Electricity Sector Emissions, Generation, and Prices

The provisions of S. 2191 alter electric power projections by favoring low-carbon technologies such as coal plants that sequester CO2, renewable facilities, and nuclear power.  The impact of CCS technology is also affected by the provisions that provide multiple allowances to these plants for each ton of CO2 sequestered.  In several analyses of proposals to reduce greenhouse gas emissions, EIA has found that the electric power sector would first turn to increased use of nuclear and renewable fuels, before coal power plants with CCS.  However, the bonus allowances provided for CCS in S. 2191 improve its relative economics, though nuclear and renewable fuels still play a larger role.  The shifts in the generation mix lead to lower CO2 emissions from the electricity sector, higher electricity prices, and lower electricity demand than in the Reference Case.  The higher electricity prices are due to the higher capital costs of cleaner, more efficient technologies and the costs of holding allowances, both of which are partially offset by lower fuel expenditures. 

Emissions

In the Reference Case, which assumes no policy to reduce GHG emissions, power sector CO2 emissions are projected to increase 26 percent between 2006 and 2030 as the industry increases its use of fossil fuels, particularly coal (Figure 12). In the S. 2191 cases, power sector CO2 emissions are expected to be 26 percent to 52 percent below the Reference Case level in 2020 and 60 percent to 92 percent below the Reference Case level in 2030. In the S. 2191 Core Case and S. 2191 No International Offsets Case, the power sector greatly reduces the use of fossil fuels and lowers emissions by 85 to 90 percent between 2006 and 2030. In the S. 2191 High Cost and S. 2191 Limited Alternatives Cases the nuclear, renewable, and sequestration technologies are assumed less economic or unavailable, and emissions in the power sector are not reduced as significantly, but still fall by 50 to 60 percent over the forecast.

Capacity and Generation

In the Reference Case, coal plants without CCS meet a large share of new capacity requirements through 2030 (Figure 13).  Absent regulations limiting GHG emissions, coal plants tend to be the most economical option for meeting continuous, or baseload, demand.  New natural gas plants are also added in the Reference Case, but tend to be more economical for meeting intermittent loads. Most of the renewable capacity added in the Reference Case is in response to State renewable portfolio standards.

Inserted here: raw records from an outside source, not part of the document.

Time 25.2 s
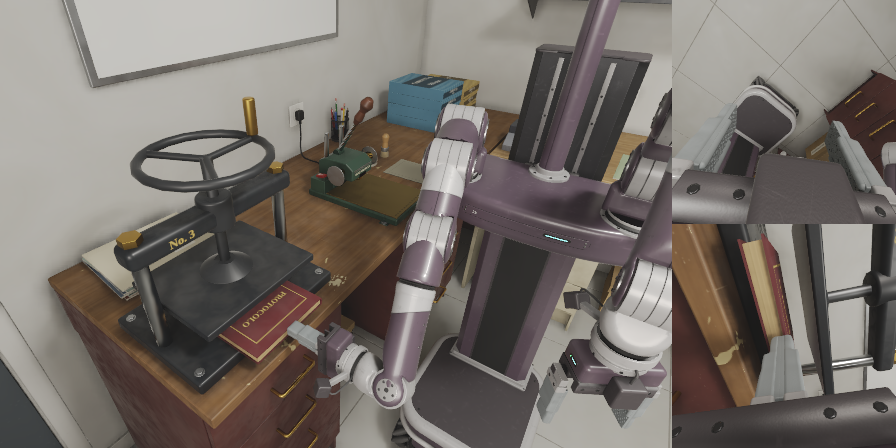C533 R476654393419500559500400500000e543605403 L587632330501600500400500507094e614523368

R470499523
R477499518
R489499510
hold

Under S. 2191, new coal builds without CCS are almost eliminated. There is also a dramatic increase in power plant retirements, with almost two-thirds of existing coal plants projected to retire by 2030 in the S. 2191 Core Case and many of the retiring plants must be replaced by new capacity to meet demand. To meet this demand, most cases build a mix of coal with CCS, nuclear, and renewable technologies, primarily wind and biomass. The bonus credits provided to CCS under S. 2191 make coal with CCS economic, with 34 to 64 gigawatts (GW) of additions projected by 2030 across the S. 2191 cases that allow CCS builds. The Reference Case projects 17 GW of new nuclear capacity by 2030, but under S. 2191, nuclear builds by 2030 range from 88 GW to 286 GW, when allowed to grow. Renewable capacity also grows significantly, representing between 21 percent and 61 percent of all new capacity by 2030 across the S. 2191 cases.  Note that the additions of new coal plants with CCS is much larger under the provisions of S. 1766 because the bonus allowances for CCS are not limited to a certain share of allowances as they are under S. 2191.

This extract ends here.